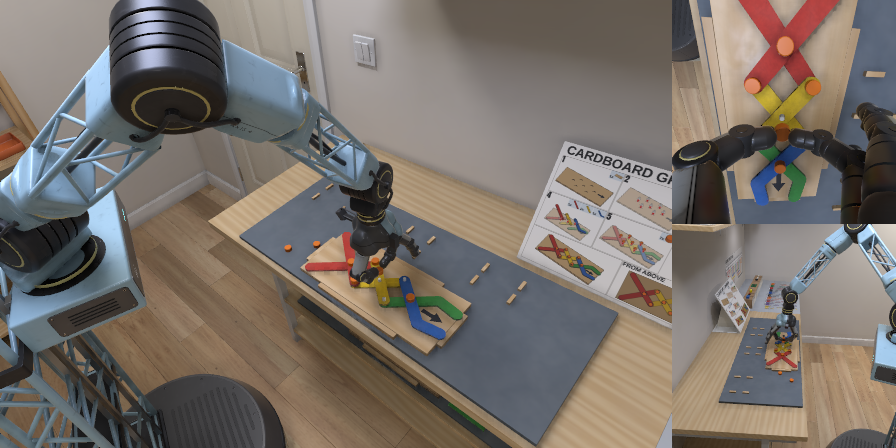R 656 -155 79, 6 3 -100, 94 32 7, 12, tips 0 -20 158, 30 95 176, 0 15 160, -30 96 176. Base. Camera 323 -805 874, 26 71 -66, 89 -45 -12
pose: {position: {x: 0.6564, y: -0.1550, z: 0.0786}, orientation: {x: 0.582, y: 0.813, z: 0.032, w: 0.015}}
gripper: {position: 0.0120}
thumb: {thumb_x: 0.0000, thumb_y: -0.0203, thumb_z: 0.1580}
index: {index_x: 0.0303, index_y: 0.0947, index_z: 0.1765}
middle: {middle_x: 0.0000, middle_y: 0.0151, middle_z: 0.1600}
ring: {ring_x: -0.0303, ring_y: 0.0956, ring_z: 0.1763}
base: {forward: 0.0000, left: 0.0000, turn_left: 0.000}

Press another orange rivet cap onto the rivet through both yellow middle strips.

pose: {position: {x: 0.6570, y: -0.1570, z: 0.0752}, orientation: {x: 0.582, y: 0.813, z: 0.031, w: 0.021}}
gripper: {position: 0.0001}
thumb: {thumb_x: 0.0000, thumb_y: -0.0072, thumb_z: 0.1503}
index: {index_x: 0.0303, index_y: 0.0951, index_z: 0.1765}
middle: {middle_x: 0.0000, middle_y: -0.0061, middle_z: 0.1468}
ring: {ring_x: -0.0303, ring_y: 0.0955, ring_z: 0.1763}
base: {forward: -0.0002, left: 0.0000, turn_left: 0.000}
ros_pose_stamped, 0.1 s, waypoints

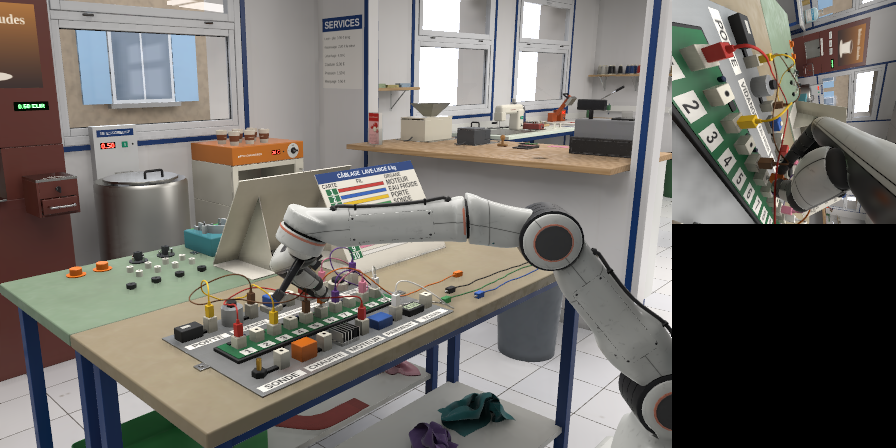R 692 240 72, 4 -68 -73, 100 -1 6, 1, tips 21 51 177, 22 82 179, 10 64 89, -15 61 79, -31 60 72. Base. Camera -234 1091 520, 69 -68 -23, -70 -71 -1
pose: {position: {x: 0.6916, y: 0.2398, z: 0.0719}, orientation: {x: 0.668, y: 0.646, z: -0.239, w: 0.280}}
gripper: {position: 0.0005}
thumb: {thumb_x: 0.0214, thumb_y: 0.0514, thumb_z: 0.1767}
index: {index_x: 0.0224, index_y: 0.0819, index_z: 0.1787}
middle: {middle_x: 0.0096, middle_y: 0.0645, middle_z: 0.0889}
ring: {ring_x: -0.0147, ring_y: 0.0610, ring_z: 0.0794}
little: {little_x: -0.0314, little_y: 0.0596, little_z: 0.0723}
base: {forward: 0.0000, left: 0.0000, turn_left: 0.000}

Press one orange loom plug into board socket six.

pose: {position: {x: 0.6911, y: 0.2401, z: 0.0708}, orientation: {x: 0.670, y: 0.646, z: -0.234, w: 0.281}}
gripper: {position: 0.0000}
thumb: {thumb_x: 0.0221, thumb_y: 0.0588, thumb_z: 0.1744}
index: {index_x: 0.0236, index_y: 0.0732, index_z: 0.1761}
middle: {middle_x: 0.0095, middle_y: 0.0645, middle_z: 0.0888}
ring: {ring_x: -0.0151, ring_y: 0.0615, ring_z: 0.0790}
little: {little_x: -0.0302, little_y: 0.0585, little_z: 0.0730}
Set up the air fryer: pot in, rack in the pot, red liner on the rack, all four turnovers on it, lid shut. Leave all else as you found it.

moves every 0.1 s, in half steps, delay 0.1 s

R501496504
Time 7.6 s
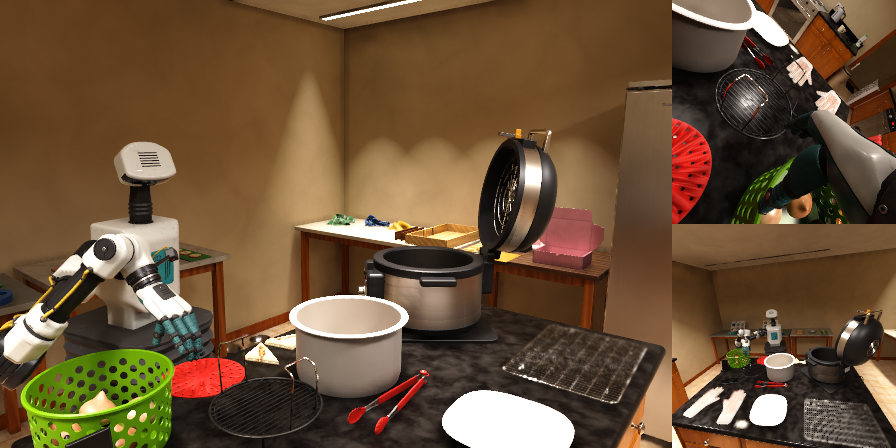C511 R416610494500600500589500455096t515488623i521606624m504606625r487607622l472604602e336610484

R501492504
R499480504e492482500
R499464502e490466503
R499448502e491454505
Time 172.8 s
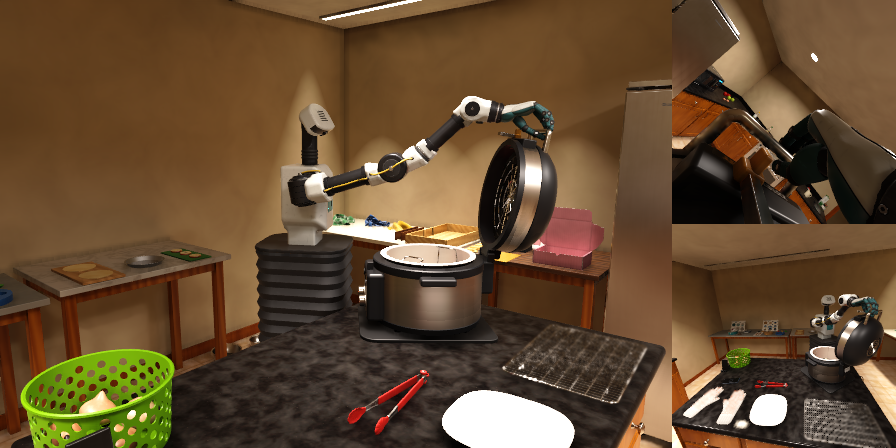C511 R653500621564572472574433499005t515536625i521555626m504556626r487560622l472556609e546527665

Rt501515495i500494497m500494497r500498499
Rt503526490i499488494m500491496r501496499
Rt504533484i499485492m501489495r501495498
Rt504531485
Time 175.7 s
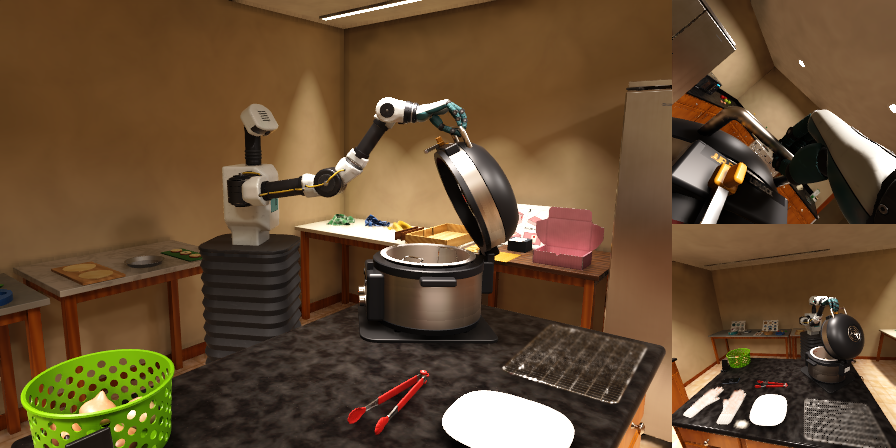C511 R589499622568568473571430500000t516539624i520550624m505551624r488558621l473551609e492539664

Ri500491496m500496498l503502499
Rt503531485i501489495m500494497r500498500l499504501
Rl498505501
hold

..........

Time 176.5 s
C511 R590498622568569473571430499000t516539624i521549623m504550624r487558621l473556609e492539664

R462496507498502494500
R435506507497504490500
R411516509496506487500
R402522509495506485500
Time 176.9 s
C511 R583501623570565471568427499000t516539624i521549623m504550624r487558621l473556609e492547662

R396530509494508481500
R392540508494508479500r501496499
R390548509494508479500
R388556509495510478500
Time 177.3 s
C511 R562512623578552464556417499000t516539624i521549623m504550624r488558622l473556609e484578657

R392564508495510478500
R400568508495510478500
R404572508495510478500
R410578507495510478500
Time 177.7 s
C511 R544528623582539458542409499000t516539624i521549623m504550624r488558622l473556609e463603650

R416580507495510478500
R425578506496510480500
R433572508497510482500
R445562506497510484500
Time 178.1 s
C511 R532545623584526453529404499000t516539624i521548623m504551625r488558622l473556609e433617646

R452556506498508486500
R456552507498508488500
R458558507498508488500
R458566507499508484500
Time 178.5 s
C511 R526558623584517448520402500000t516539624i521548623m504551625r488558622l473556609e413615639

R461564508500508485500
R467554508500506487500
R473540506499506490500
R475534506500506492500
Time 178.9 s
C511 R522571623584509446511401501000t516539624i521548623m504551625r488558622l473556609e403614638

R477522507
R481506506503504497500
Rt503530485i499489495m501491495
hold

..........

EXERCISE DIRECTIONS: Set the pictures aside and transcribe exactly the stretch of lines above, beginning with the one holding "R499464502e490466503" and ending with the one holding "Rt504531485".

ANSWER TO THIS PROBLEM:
R499464502e490466503
R499448502e491454505
Time 172.8 s
C511 R653500621564572472574433499005t515536625i521555626m504556626r487560622l472556609e546527665

Rt501515495i500494497m500494497r500498499
Rt503526490i499488494m500491496r501496499
Rt504533484i499485492m501489495r501495498
Rt504531485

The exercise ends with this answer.